La chèvre de M. Seguin 6

Un matin, comme il achevait de la traire, la chèvre se retourna et lui dit dans son patois :
« Écoutez, monsieur Seguin, je me languis chez vous. Laissez-moi aller dans la montagne.
– Ah ! mon Dieu !… Elle aussi ! » cria M. Seguin stupéfait, et du coup, il laissa tomber son écuelle,… puis, s’asseyant dans l’herbe, à côté de sa chèvre :
« Comment, Blanquette, tu veux me quitter ? »
Blanquette répondit :
« Oui, monsieur Seguin.
– Est-ce que l’herbe te manque ici ?
– Oh ! non, monsieur Seguin.
– Tu es peut-être attachée de trop court ; veux-tu que j’allonge la corde ?
– Ce n’est pas la peine, monsieur Seguin.
– Alors, qu’est-ce qu’il te faut ? Qu’est-ce que tu veux ?

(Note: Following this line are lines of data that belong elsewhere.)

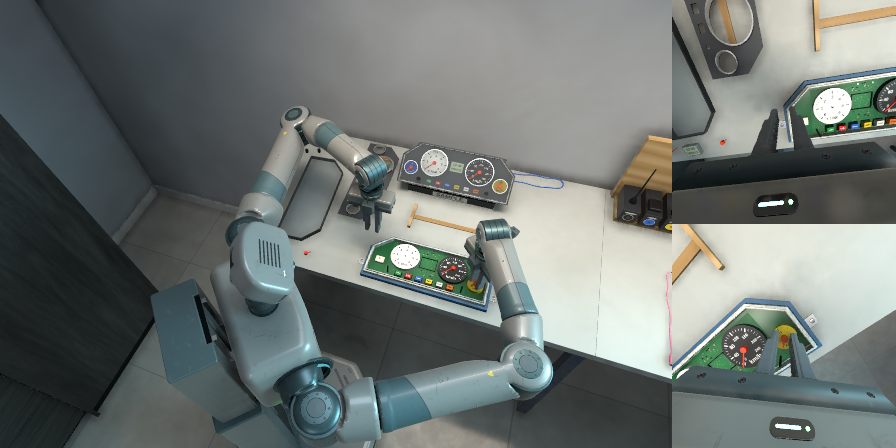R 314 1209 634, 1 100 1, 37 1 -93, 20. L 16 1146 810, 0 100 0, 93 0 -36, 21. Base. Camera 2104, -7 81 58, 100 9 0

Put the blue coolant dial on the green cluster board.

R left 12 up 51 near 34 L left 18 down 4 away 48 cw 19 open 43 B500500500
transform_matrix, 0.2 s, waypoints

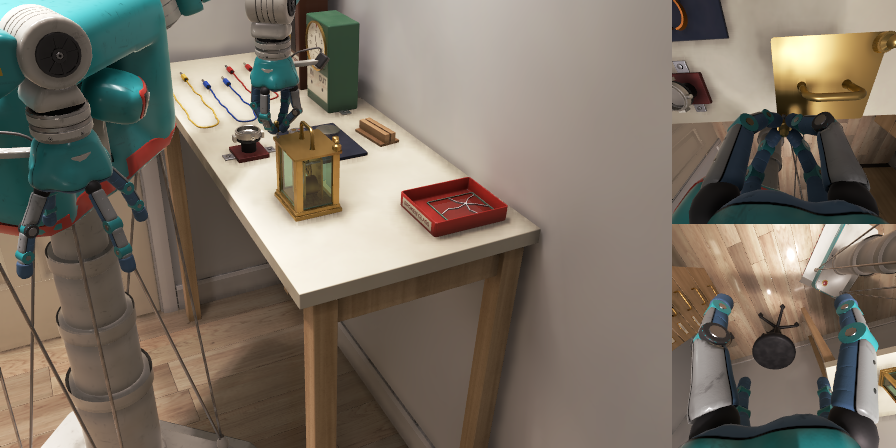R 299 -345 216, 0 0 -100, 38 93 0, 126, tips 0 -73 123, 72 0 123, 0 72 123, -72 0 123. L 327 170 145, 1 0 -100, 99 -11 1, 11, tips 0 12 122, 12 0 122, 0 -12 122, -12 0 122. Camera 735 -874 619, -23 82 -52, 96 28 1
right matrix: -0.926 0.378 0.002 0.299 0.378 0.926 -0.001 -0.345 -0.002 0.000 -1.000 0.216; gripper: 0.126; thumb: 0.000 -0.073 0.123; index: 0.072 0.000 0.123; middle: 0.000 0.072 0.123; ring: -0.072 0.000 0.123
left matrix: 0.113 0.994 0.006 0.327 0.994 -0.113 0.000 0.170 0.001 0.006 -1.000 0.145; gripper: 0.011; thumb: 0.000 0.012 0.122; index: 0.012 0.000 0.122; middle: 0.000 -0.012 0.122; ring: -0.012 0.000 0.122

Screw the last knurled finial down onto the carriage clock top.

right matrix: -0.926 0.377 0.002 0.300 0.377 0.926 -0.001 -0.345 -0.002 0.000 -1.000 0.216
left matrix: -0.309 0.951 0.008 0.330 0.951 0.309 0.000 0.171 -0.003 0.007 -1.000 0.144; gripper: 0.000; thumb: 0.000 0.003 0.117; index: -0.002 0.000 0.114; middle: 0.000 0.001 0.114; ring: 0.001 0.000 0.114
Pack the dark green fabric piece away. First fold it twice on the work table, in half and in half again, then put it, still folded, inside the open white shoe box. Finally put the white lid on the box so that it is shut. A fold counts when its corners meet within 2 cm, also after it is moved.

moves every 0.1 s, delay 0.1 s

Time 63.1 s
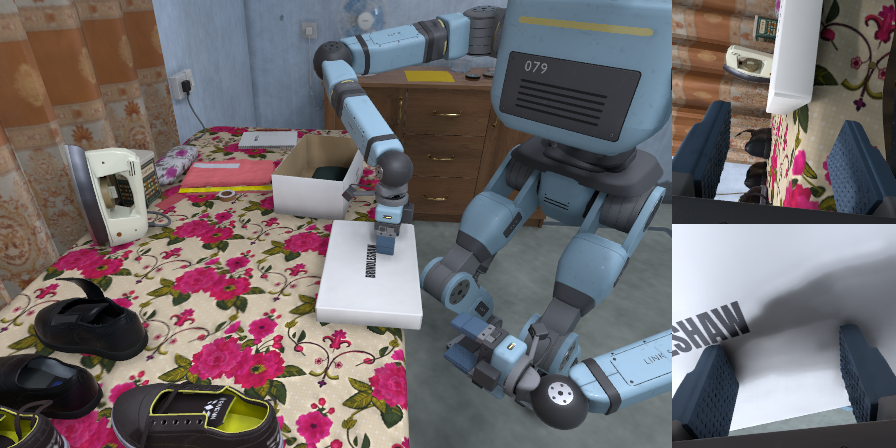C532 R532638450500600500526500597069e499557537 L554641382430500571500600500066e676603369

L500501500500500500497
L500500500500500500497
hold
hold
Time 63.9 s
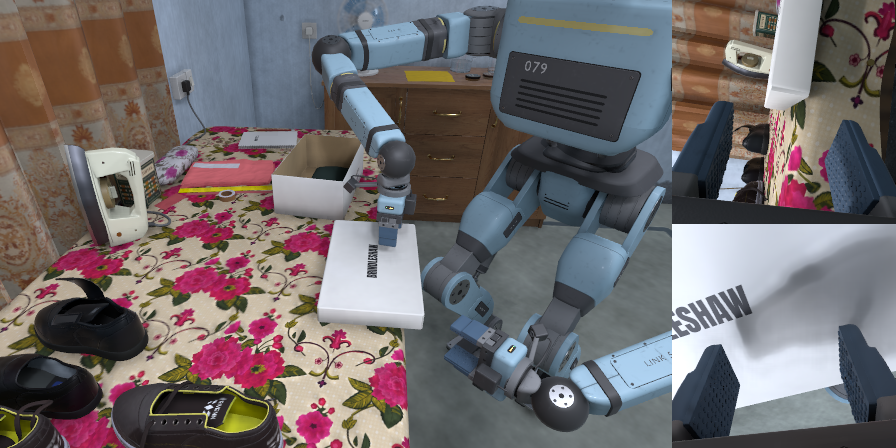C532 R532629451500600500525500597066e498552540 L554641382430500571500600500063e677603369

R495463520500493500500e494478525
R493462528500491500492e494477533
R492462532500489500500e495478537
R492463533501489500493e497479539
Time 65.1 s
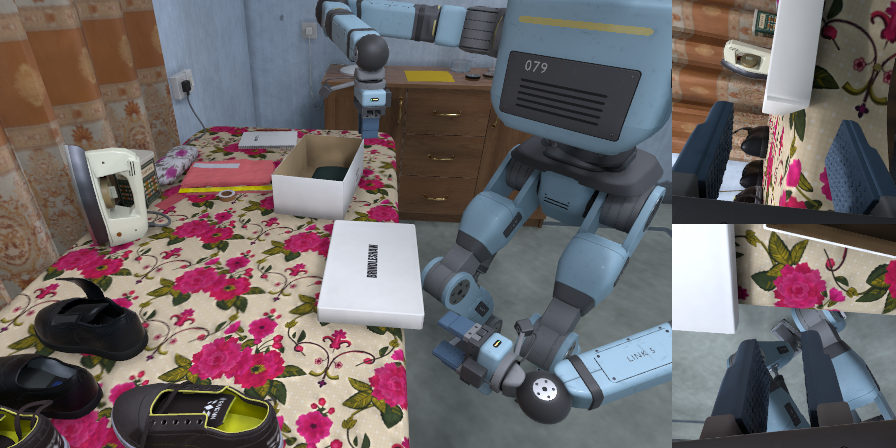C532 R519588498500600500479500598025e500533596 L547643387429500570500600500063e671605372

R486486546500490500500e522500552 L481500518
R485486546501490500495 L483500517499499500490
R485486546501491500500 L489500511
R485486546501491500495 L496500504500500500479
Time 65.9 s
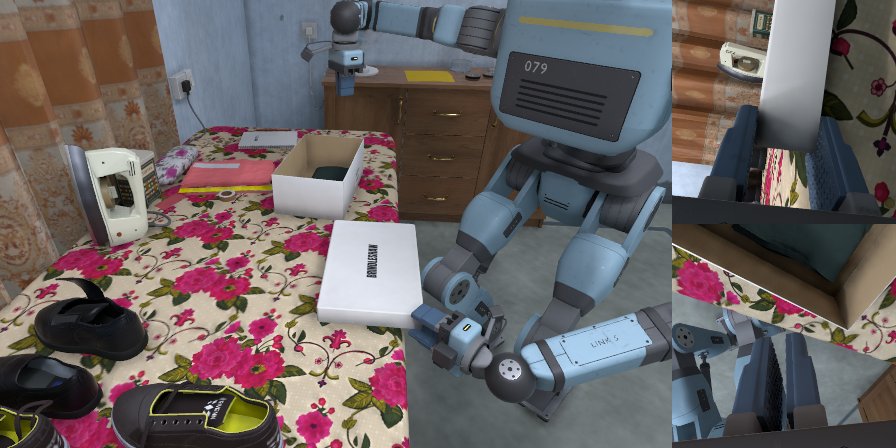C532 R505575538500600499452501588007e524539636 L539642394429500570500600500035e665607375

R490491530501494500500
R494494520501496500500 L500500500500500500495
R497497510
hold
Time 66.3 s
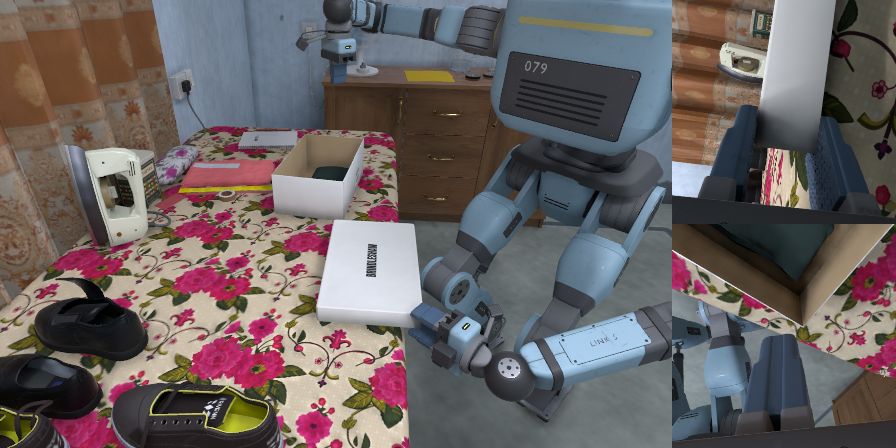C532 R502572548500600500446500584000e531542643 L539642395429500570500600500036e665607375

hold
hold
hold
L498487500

– Je veux aller dans la montagne, monsieur Seguin.
– Mais, malheureuse, tu ne sais pas qu’il y a le loup dans la montagne… Que feras-tu quand il viendra ?…
– Je lui donnerai des coups de cornes, monsieur Seguin.
– Le loup se moque bien de tes cornes. Il m’a mangé des biques autrement encornées que toi… Tu sais bien, la pauvre vieille Renaude qui était ici l’an dernier ? une maîtresse chèvre, forte et méchante comme un bouc. Elle s’est battue avec le loup toute la nuit… puis le matin le loup l’a mangée.
– Pécaïré ! pauvre Renaude !… Ça ne fait rien, monsieur Seguin, laissez- moi aller dans la montagne.